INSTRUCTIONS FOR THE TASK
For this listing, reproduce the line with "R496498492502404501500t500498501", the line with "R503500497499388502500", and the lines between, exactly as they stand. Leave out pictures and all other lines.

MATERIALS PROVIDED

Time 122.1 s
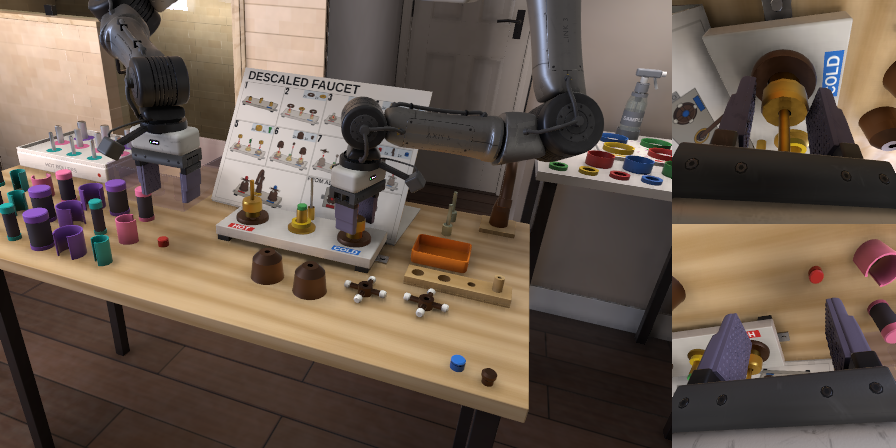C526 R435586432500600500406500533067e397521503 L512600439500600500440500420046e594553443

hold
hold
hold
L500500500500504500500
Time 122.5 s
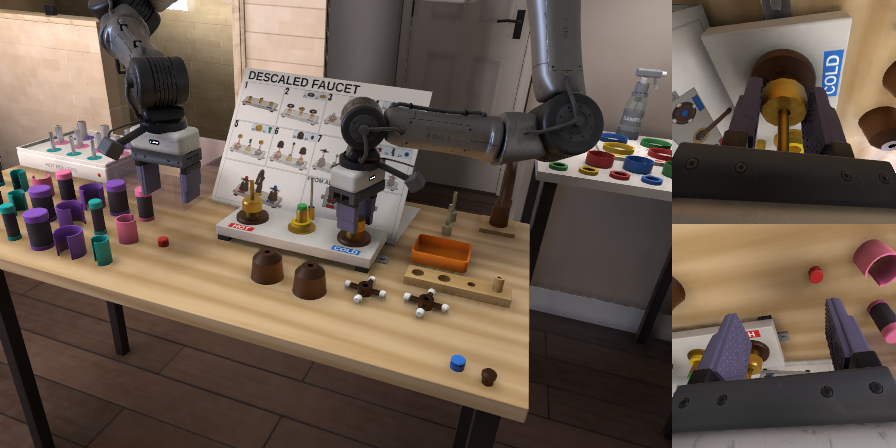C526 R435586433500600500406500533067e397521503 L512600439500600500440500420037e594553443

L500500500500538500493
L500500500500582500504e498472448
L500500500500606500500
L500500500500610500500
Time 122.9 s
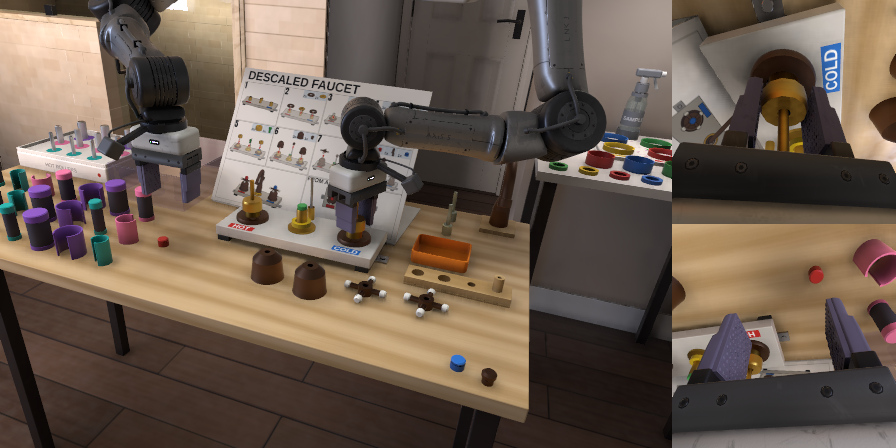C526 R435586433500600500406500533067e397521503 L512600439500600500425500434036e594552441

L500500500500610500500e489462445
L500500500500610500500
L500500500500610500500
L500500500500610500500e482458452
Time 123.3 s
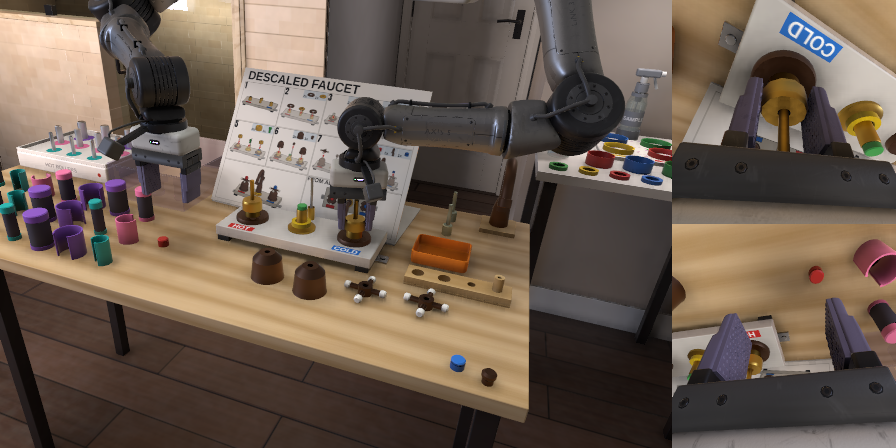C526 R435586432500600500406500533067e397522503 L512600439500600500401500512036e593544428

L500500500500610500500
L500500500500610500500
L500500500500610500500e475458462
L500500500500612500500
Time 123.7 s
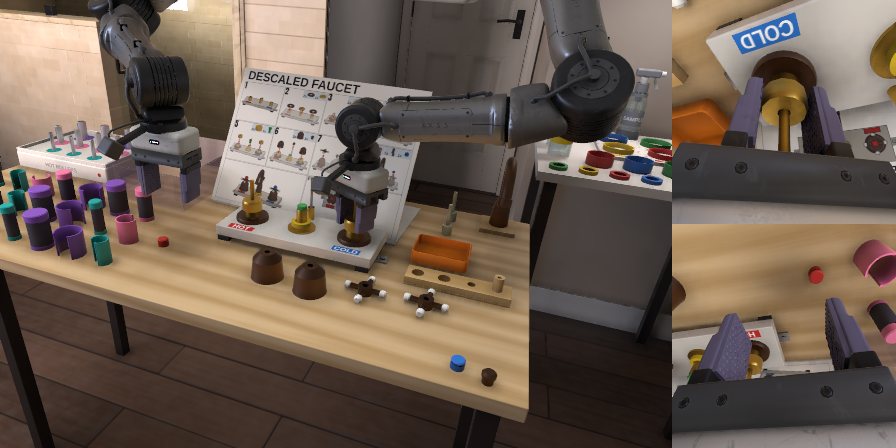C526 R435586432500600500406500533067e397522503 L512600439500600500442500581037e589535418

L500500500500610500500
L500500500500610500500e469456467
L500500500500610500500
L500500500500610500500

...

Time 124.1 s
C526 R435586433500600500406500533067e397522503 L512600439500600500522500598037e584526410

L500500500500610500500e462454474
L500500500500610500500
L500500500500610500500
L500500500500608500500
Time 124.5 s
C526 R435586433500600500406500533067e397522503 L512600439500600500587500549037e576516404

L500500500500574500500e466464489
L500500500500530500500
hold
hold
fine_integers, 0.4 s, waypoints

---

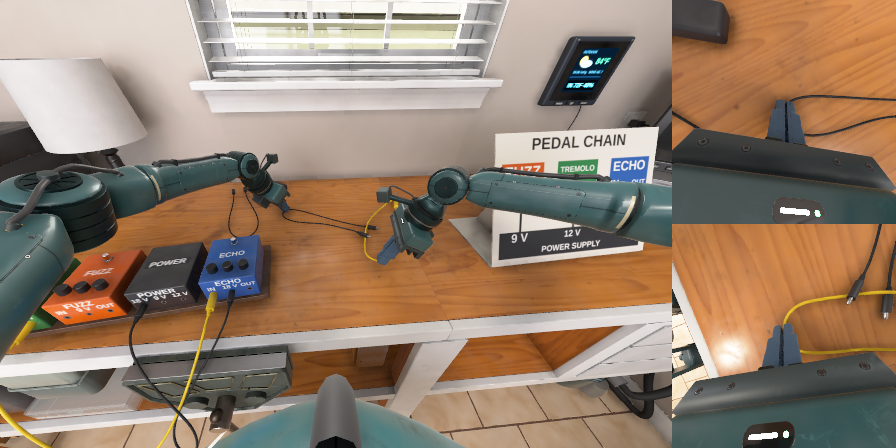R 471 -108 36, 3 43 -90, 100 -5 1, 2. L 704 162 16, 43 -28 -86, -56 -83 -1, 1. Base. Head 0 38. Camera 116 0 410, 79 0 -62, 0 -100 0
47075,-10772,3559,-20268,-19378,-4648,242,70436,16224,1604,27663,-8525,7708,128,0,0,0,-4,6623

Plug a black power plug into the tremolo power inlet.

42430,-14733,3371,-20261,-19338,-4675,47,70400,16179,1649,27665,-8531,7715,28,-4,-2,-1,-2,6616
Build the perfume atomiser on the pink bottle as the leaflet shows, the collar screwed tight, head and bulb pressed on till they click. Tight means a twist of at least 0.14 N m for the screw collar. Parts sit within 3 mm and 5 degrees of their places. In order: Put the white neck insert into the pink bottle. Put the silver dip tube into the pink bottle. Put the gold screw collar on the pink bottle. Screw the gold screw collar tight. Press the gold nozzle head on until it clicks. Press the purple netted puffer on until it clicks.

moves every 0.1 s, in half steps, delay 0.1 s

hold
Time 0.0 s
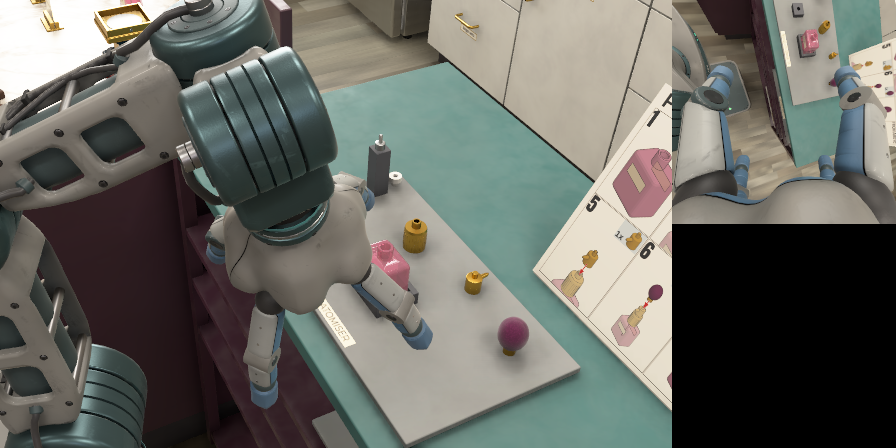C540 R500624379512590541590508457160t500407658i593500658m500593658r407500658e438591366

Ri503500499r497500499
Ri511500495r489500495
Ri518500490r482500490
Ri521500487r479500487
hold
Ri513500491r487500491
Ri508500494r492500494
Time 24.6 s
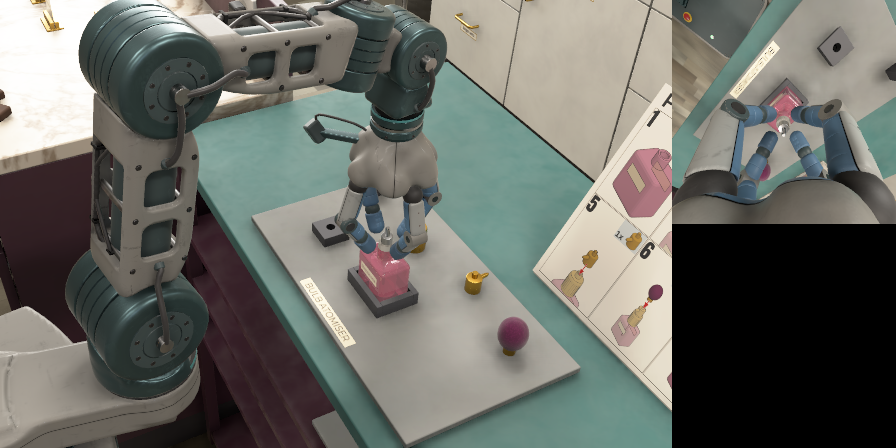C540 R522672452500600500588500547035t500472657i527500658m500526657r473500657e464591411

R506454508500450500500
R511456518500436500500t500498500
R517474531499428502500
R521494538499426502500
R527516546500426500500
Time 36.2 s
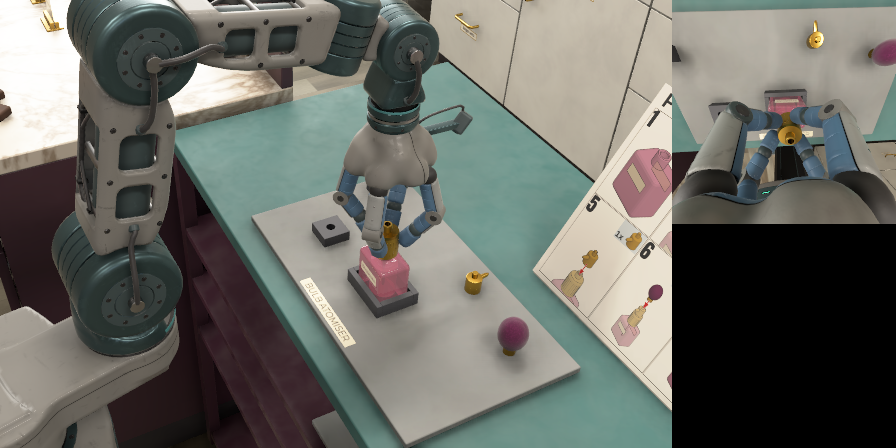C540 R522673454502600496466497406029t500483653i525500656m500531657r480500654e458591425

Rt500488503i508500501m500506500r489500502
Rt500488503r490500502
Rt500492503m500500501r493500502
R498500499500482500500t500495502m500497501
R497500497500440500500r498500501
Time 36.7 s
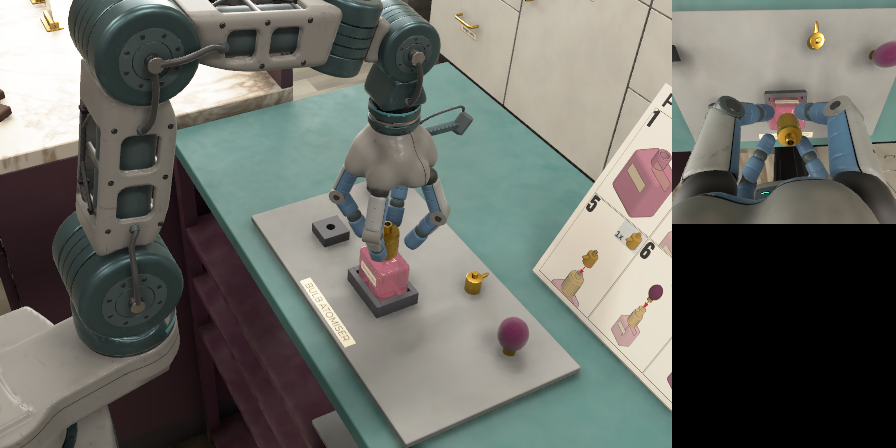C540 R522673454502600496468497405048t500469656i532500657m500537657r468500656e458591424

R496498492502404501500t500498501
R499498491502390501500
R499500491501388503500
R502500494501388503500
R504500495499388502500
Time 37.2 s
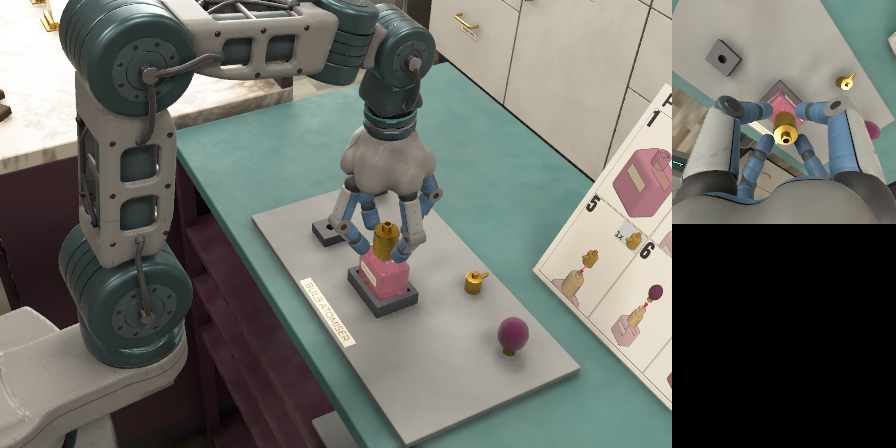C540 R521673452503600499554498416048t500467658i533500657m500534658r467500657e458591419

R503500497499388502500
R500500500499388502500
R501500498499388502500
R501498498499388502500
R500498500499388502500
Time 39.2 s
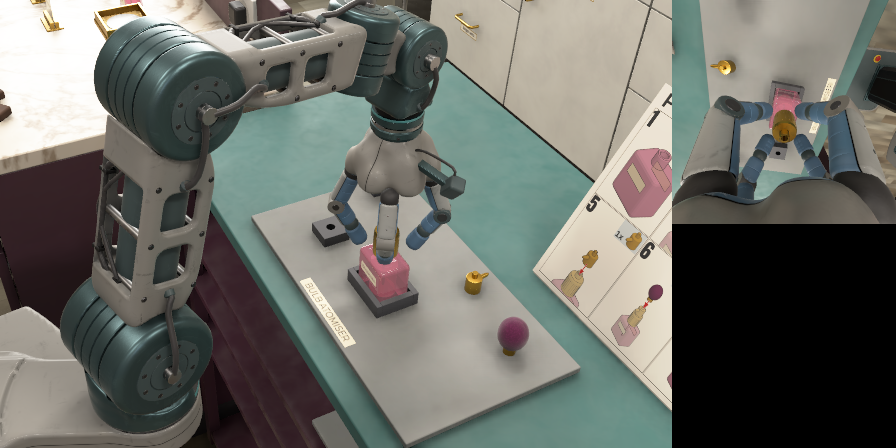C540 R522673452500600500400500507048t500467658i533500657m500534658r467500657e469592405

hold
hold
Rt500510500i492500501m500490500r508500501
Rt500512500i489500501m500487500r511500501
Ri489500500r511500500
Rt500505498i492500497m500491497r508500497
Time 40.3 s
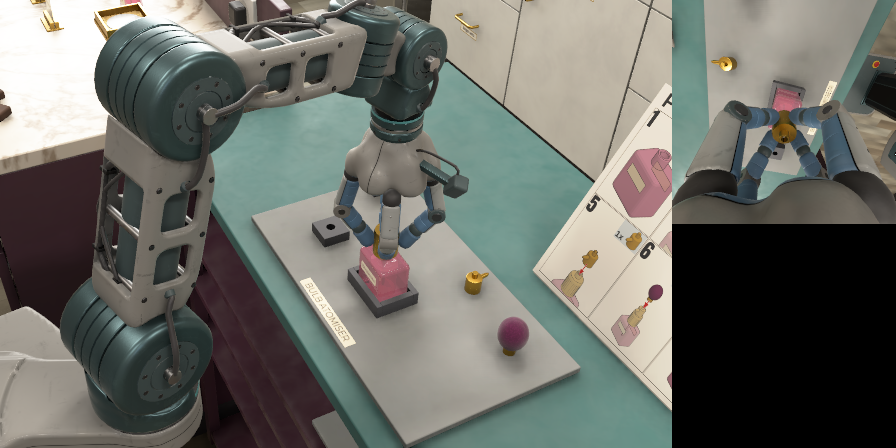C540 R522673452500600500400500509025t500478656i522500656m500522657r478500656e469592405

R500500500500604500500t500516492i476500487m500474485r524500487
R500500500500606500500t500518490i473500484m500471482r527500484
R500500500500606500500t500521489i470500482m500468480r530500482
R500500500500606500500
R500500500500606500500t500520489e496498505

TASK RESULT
R496498492502404501500t500498501
R499498491502390501500
R499500491501388503500
R502500494501388503500
R504500495499388502500
Time 37.2 s
C540 R521673452503600499554498416048t500467658i533500657m500534658r467500657e458591419

R503500497499388502500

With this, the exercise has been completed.